The precision spectral engineering made possible by LED-based solid-state lighting (SSL) technology opens the door to producing light that meets all four key objectives. Because each of these objectives has a unique spectral sensitivity within the visible light spectrum (380–780 nm) and an effective threshold level required for a desirable outcome, we can engineer an optimization balancing act between these competing objectives.

In this article, we will examine in turn the unique spectral sensitivity and the effective threshold levels of each of the four fundamental competing objectives illumination, health, productivity, and energy efficiency before we examine overall lighting optimization solutions.

To be clear, optimization is not the same as correlation.
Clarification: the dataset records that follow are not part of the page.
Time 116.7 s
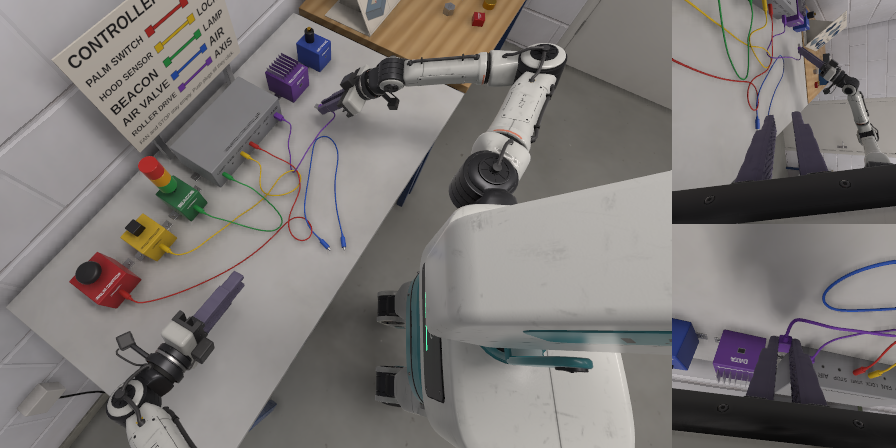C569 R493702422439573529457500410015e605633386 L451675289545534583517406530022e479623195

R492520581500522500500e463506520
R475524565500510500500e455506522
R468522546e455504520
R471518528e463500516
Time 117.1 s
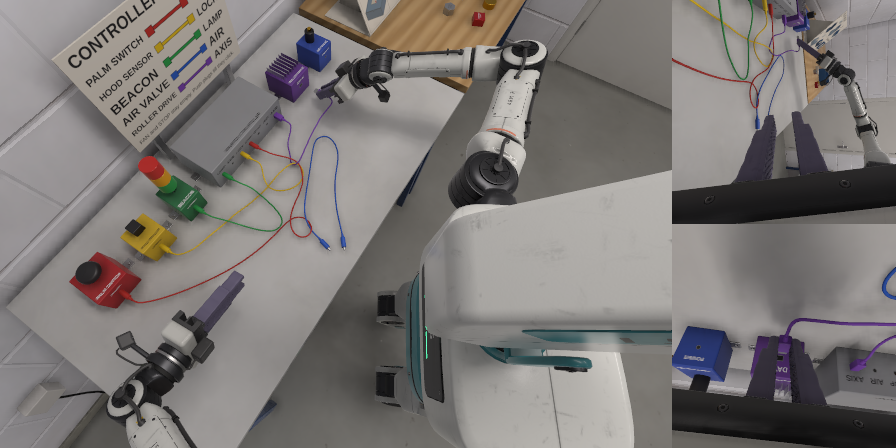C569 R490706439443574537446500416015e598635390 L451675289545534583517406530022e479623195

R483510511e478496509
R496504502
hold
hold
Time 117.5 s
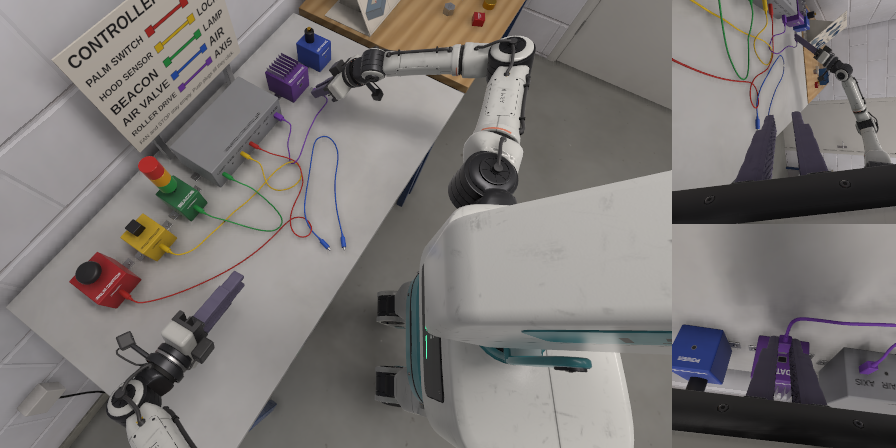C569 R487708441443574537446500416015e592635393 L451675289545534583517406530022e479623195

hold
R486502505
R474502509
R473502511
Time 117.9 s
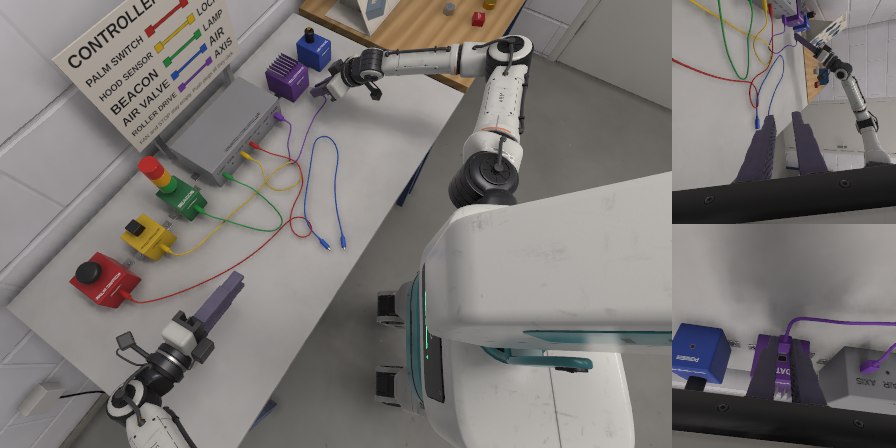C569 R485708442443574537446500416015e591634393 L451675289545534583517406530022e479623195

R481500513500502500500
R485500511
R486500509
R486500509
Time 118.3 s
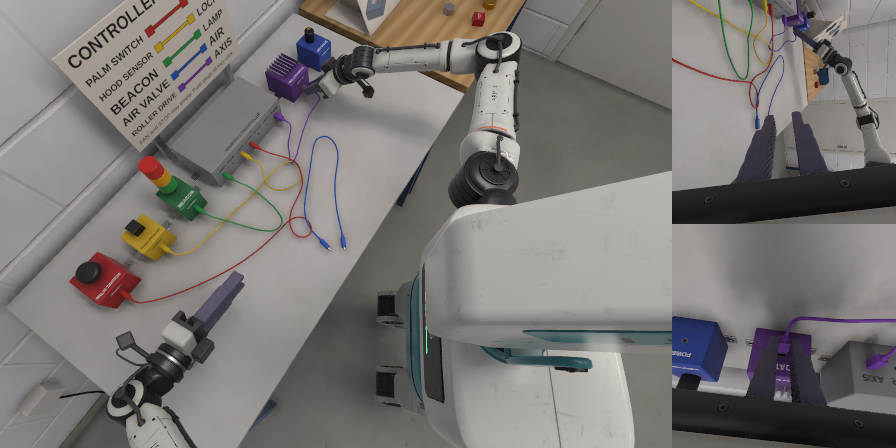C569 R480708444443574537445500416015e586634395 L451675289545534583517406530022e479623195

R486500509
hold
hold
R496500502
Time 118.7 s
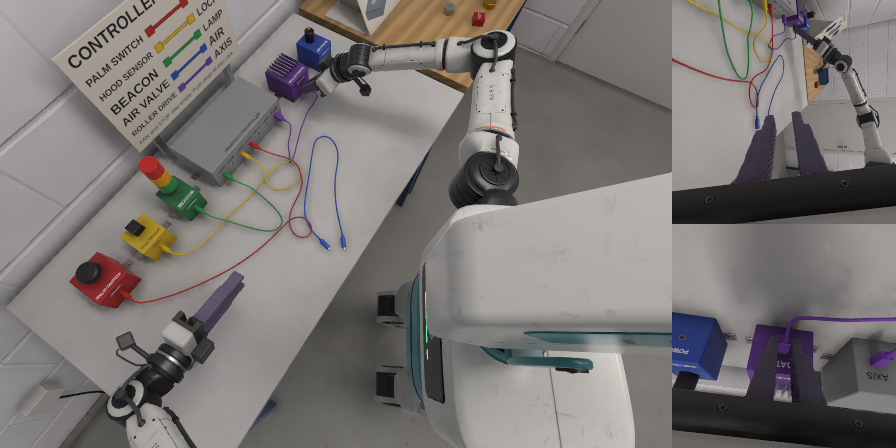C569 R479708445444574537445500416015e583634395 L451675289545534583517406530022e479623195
A range of lighting spectral solutions may be statistically correlated with a desirable outcome (e.g., reduced circadian disruption). In contrast, the optimized outcome will be the spectral solution that maximizes the desirable outcome (e.g., achieves minimal circadian disruption). Because we must balance competing objectives when designing lighting, it is critical to know the optimized spectral sensitivity and the effective threshold levels of each objective before starting to make tradeoffs.

Illumination optimization

Illumination requires balancing the light spectrum needed to optimize visual discrimination while providing a mix of wavelengths in white light that will enable all colors to be accurately perceived. Optimal human visual discrimination in normal well-lit conditions is determined by the averaged response of the three main types of color vision cones, described by the photopic luminosity function. The peak of this luminosity function is at 555 nm because the human eye’s color-vision image forming system is most sensitive to green light at this wavelength.
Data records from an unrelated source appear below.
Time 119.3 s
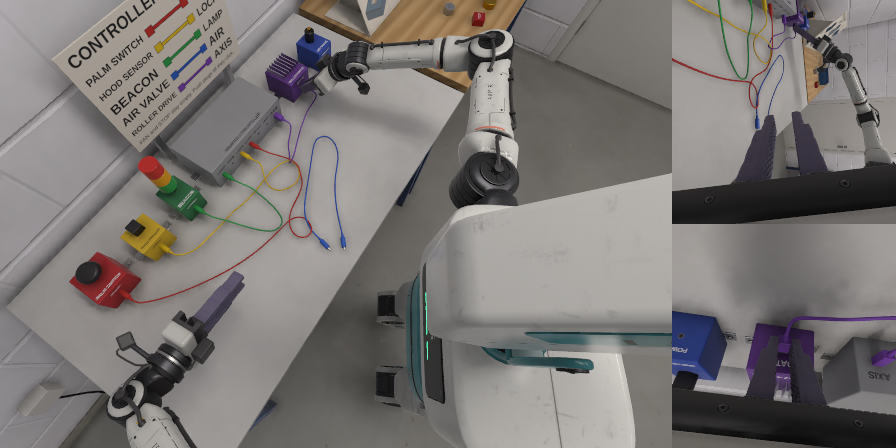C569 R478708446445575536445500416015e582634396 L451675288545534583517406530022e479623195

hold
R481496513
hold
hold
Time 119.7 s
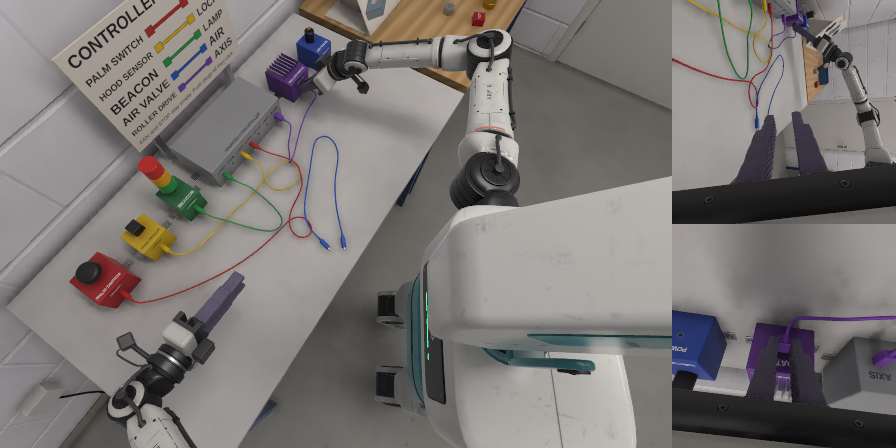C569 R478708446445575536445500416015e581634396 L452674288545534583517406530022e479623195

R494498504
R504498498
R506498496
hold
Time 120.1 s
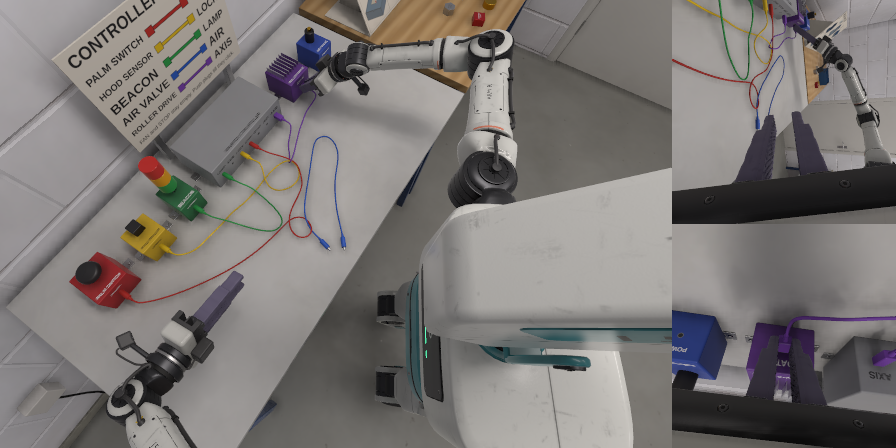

The standard illumination metrics such as lumens, lux, candela, and footcandles are calculated by weighting the irradiant power contribution of each visible wavelength (380–780 nm) according to the outdated CIE 1924 version of luminosity function (Fig. 1, blue line). More recent accurate measurements of luminosity (Fig. 1, red) show that the standard photopic curve underestimates the effect of blue and violet wavelengths by approximately 50%.1 This explains why blue- and violet-pump LEDs appear brighter to the human eye than is indicated by light-meter lux.
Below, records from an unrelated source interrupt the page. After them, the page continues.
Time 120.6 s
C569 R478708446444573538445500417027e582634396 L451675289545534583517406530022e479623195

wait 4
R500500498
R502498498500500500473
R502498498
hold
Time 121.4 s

So, in the SSL era, it would be prudent to use the corrected photopic function for lighting optimization. However, even this corrected photopic function, and colorimetric values such as CCT and CRI, tell us virtually nothing about the human health or human productivity effectiveness, or the energy efficiency of the light in meeting all the key objectives.

Effective illumination thresholds

For many years, standard tables have been published indicating the recommended desktop horizontal illumination levels depending on the type of task being performed, the extent to which the surrounding surfaces reflect or absorb light, and the visual acuity of the individual.2 As shown in the nearby table, minimum threshold levels of 200–500 lx are required for most visual tasks.

Human health optimization

Over the past 20 years, too much blue-rich light exposure at night, and too little blue-rich light during the day, has been linked to dozens of serious health disorders caused by circadian rhythm disruption, including sleep disorders, depression, obesity, diabetes, cardiovascular disease, and several hormone sensitive cancers including breast and prostate cancer.3-5

These effects should be distinguished from the so-called “blue light hazard” of short-wavelength light, which requires light intensities never seen in indoor lighting. The retina damage effects of so-called “bad blue light” are only seen at bright sunlight levels of light intensity. So in illuminating occupied space, we only need to be concerned with the circadian effects of blue light.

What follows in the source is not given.